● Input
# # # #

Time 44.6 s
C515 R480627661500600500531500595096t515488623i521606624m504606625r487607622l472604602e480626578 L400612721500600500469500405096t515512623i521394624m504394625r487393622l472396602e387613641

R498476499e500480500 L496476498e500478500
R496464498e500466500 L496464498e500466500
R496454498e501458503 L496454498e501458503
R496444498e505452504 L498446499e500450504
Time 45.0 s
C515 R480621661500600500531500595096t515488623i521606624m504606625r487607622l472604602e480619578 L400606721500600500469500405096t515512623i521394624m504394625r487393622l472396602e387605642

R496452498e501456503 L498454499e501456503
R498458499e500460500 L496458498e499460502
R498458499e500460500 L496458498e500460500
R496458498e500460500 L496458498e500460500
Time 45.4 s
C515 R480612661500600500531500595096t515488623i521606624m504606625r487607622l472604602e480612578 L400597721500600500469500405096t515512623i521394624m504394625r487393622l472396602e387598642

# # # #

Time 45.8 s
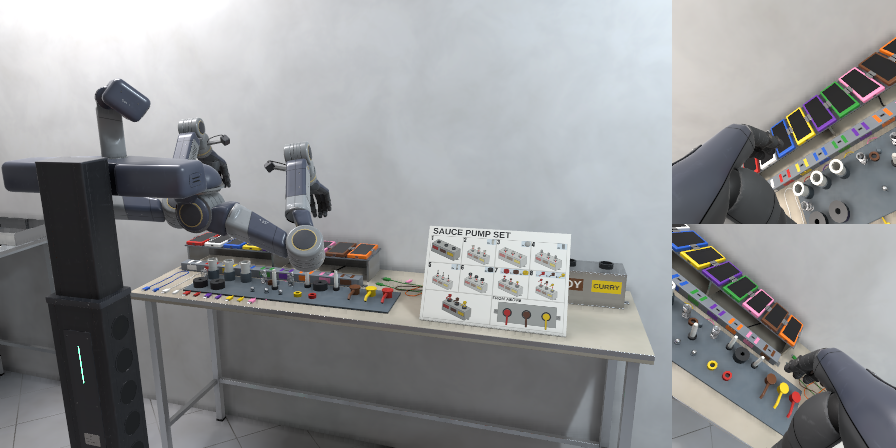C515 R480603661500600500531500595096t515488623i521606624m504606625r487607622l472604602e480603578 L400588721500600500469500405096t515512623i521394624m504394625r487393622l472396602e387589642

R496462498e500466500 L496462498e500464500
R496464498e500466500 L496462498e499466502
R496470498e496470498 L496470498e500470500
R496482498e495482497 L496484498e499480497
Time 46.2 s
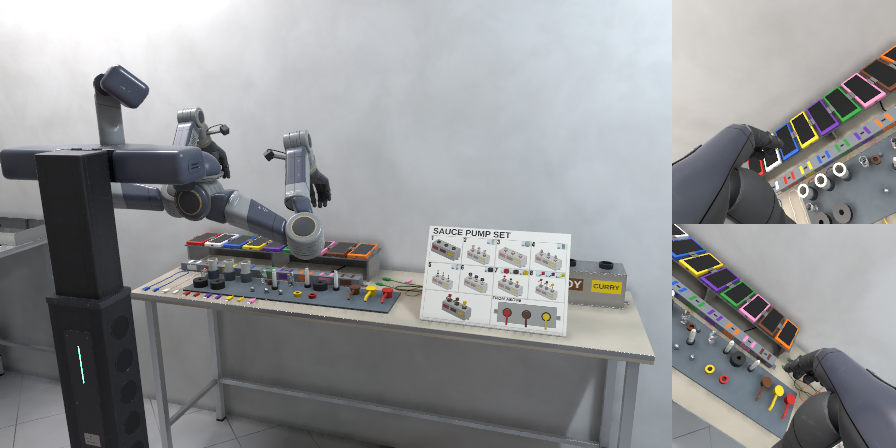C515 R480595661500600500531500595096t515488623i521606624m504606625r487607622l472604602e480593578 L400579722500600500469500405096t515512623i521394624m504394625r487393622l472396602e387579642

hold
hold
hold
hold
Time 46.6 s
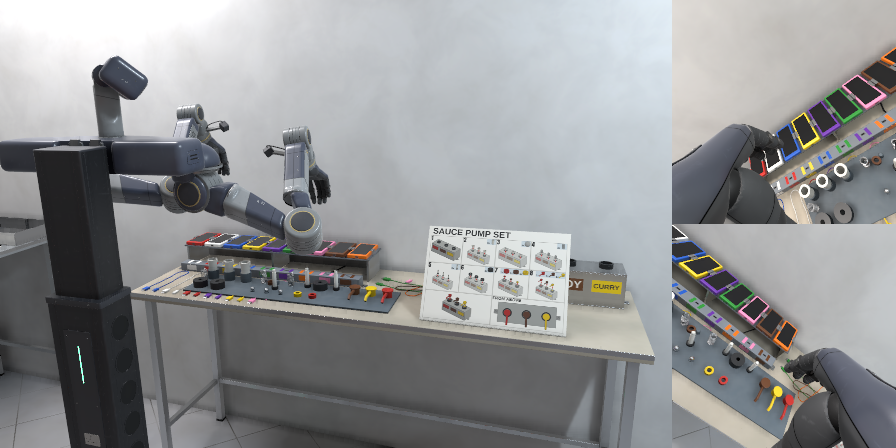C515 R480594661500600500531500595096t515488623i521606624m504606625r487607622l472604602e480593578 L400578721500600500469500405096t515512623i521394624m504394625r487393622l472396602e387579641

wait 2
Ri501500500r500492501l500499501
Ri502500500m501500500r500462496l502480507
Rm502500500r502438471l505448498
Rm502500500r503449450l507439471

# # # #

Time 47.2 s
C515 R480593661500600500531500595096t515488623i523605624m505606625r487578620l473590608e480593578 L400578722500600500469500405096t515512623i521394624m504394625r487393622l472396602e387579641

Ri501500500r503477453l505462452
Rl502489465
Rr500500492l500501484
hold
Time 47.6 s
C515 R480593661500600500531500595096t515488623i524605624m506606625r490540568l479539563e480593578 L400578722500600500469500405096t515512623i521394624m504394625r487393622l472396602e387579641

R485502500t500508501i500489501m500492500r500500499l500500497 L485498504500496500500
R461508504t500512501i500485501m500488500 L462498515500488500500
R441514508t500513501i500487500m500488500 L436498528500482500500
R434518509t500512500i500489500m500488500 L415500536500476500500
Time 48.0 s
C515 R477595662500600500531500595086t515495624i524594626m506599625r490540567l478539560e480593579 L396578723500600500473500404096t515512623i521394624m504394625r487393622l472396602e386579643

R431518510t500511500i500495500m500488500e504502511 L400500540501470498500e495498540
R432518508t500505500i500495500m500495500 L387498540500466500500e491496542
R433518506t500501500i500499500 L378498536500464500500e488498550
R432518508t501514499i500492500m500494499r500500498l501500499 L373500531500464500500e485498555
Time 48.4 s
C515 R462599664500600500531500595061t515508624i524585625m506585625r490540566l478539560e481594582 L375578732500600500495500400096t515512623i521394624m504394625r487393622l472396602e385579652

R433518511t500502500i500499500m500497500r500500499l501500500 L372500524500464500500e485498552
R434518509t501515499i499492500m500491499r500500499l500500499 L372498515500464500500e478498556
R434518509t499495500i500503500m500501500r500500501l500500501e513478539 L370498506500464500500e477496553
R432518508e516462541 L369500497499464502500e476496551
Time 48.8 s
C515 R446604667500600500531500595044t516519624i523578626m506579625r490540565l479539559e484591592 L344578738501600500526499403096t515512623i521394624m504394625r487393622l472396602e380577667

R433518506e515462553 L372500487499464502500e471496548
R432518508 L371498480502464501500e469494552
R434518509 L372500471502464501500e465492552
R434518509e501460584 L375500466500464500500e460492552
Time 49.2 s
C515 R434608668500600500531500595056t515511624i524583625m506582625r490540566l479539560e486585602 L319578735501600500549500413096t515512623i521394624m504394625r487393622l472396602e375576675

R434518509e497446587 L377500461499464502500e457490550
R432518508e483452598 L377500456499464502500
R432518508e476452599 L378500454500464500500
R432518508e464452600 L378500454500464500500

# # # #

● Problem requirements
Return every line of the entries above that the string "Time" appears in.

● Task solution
Time 44.6 s
Time 45.0 s
Time 45.4 s
Time 45.8 s
Time 46.2 s
Time 46.6 s
Time 47.2 s
Time 47.6 s
Time 48.0 s
Time 48.4 s
Time 48.8 s
Time 49.2 s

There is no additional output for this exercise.